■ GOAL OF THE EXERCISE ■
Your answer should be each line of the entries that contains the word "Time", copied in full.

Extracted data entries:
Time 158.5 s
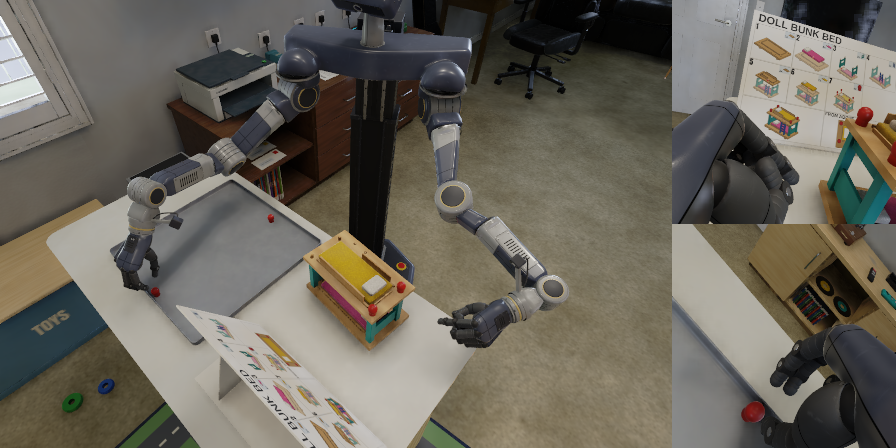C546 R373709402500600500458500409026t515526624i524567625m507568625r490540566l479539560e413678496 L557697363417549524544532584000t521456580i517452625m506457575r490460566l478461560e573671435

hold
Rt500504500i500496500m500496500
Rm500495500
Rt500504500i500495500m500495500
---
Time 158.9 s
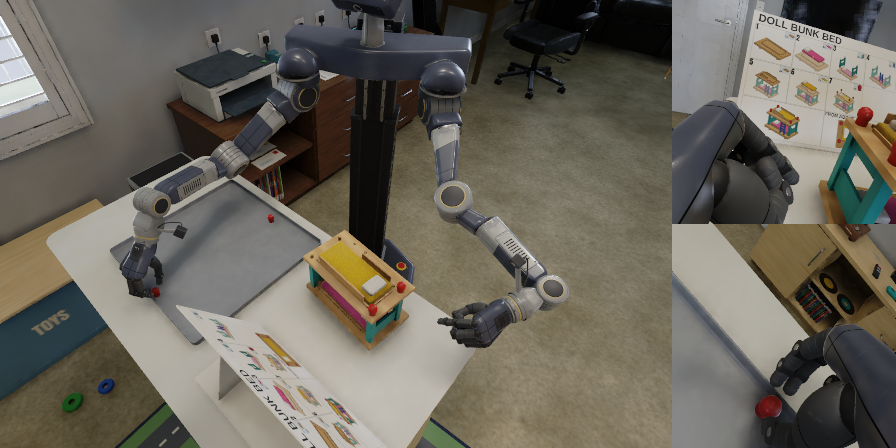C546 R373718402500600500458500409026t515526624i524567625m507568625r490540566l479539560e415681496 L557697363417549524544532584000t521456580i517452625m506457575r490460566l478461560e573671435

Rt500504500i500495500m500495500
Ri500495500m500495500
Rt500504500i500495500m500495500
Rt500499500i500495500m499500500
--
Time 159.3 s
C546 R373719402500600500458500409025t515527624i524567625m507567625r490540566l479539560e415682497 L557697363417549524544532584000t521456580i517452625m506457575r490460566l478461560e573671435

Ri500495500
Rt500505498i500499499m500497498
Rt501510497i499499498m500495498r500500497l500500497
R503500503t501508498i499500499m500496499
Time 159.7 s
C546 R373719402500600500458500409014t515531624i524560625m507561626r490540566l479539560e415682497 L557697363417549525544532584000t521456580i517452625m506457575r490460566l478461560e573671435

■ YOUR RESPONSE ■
Time 158.5 s
Time 158.9 s
Time 159.3 s
Time 159.7 s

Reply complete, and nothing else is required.